臺灣博碩士論文加值系統

本研究一開始先合成不同間距基長度的主鏈用液晶單體4,4’-bis(n-hydroxyalkanoxy)azobenzene (n = 6,11) 及側鏈用液晶單體2,2-Bis(hydroxymethyl)propionic-(4-methoxy-azobenzene)alkane (n = 4,6,8,10)，再個別與飽和的二異氰酸酯H12MDI (4,4’-Methylenebis (cyclohexylisocyanate)) 與H6XDI (1.3-Bis(isocyanatomethyl)cyclo hexane) 合成出兩個系列含軟鏈段與不含軟鏈段聚胺基甲酸酯。第一系列的高分子則是將H6XDI與液晶單體以1：1的比例聚合而成。H12MDI 與 PTMO1000以莫耳數2：1的比例形成預聚合物，再導入液晶單體作為鏈延長劑，形成第二系列的液晶PU彈性體。
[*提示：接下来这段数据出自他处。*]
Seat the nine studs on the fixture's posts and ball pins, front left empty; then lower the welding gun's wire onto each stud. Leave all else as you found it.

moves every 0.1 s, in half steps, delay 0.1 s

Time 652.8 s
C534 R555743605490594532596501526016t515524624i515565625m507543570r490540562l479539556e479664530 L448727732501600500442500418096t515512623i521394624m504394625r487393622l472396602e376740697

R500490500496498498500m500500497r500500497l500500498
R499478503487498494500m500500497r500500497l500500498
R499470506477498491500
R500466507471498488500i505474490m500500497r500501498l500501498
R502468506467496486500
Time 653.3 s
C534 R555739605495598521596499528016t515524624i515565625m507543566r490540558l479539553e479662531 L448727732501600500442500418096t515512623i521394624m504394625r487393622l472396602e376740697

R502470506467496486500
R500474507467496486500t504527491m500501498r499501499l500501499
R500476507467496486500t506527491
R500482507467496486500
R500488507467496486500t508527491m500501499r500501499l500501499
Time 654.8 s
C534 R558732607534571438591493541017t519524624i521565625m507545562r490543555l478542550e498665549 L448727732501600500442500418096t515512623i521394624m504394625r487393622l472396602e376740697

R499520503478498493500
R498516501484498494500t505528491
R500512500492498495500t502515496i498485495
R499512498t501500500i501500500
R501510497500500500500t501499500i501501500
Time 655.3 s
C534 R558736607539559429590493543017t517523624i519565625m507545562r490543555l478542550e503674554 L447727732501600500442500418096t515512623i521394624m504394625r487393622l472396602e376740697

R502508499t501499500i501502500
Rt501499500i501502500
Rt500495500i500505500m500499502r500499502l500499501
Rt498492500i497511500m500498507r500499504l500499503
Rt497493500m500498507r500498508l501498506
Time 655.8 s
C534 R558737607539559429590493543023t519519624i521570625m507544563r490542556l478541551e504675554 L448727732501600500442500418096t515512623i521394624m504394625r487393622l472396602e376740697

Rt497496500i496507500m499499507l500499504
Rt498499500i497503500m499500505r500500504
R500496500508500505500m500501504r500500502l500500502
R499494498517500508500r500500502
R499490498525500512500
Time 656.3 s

所合成之主，側鏈液晶單體與高分子以FT-IR，NMR鑑定其結構，以DSC，偏光顯微鏡 (POM) 及WAXD分析其熱轉移性質與液晶相態，並以TGA測試高分子之熱烈解溫度。

結果發現，H6XDI系列之液晶聚胺基甲酸酯皆有液晶現象。主鏈型的液晶聚胺基甲酸酯皆為nematic liquid crystalline。側鏈型液晶聚胺基甲酸酯則呈現amorphous的高分子型態。合併型者則大部分傾向於形成nematic liquid crystalline。

至於含柔軟鏈段之H12MDI系列液晶高分子雖然彈性及成膜性很好，卻沒有呈現出液晶現象。有可能是因為H12MDI結構之複雜性導致結晶或液晶不易形成。此外，硬鏈段及軟鏈段之相混合較嚴重也是因素之一。在機械性質方面，合併型的液晶PU彈性體由於主、側鏈都受到液晶分子的增強作用(reinforcement)而呈現較為強韌的性質。

There are two series of azobenzene-based mesogenic diols were prepared, including 4,4’-bis(n-hydroxyalkanoxy)azobenzene/HAZBn (n = 6,11) and 2,2-Bis(hydroxymethyl)propionic-(4-methoxy-azobenzene) alkane/MAPn (n = 4,6,8,10). The first series of nonsegmented main chain, side chain and combined type liquid crystalline polyurethanes were then obtained from the isomolar polyaddition reaction of the above mesogenic diols and 1.3-Bis(isocyanatomethyl)cyclohexane (H6XDI). The preparation of the second series of polymer, the side chain and combined type liquid crystalline polyurethanes elastomers, used the two stage polymerization of H12MDI, PTMO 1000 and both of the mesogenic diols described above. The Fourier transform infrared spectroscopy, nucleus magnetic resonance spectrometer, differential scanning calorimetry, polarizing optical microscope, and wide angle X-ray diffractometer were used for characterizing these polyurethanes.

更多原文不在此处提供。